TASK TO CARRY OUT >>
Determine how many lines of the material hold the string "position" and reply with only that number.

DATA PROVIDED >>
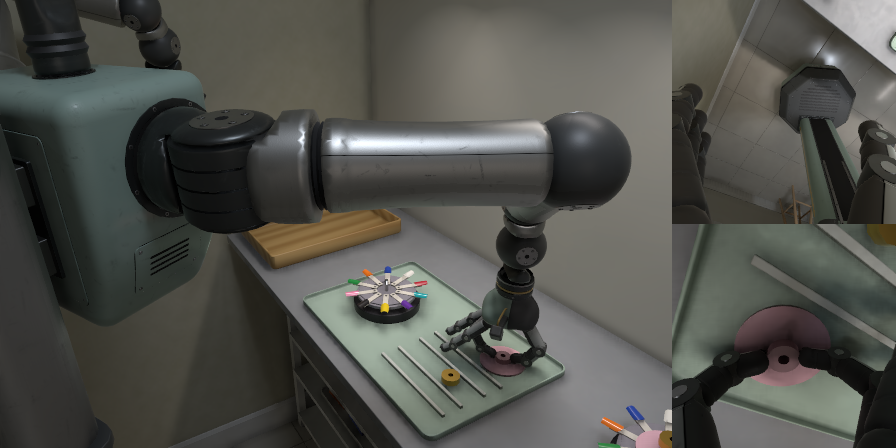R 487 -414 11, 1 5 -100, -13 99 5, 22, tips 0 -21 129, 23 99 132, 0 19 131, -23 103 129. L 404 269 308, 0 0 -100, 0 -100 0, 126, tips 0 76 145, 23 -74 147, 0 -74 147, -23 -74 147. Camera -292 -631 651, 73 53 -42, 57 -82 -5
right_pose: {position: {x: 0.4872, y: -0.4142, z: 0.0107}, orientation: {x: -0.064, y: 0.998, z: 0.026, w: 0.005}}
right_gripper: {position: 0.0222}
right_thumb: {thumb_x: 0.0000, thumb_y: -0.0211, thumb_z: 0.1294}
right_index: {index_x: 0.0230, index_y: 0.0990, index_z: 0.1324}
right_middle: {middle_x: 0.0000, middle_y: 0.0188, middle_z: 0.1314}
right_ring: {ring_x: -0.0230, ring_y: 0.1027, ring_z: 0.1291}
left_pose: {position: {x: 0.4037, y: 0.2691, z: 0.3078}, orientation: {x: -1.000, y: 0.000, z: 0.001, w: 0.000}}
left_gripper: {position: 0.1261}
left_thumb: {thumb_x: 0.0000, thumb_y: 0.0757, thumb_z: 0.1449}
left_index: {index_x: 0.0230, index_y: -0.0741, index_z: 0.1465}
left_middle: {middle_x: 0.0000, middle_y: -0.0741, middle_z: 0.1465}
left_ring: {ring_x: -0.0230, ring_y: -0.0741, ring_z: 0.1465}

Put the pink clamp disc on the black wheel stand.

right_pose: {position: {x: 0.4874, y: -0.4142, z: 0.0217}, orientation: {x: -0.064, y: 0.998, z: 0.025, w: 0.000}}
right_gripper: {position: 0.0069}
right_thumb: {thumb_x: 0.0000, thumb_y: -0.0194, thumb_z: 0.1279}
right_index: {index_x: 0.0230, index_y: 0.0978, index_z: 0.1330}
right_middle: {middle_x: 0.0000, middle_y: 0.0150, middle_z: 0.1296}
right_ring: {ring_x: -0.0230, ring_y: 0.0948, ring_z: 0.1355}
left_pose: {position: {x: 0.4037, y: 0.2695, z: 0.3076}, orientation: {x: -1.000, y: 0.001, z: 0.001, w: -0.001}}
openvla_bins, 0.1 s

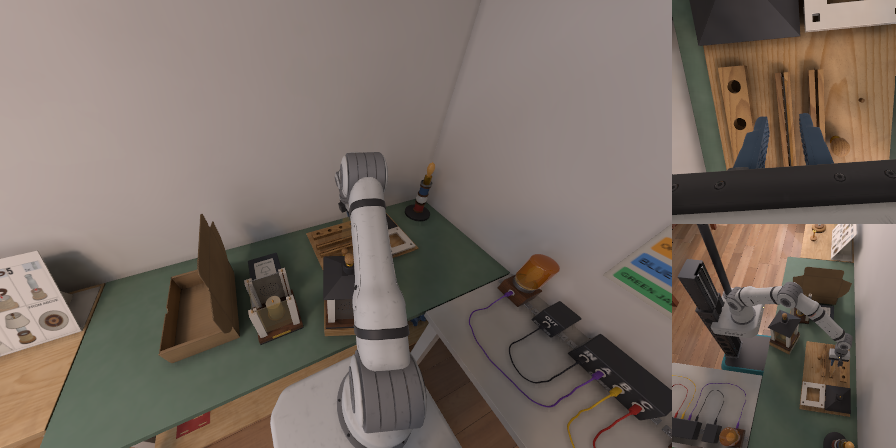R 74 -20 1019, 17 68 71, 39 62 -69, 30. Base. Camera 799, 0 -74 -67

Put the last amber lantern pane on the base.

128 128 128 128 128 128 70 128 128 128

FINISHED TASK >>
7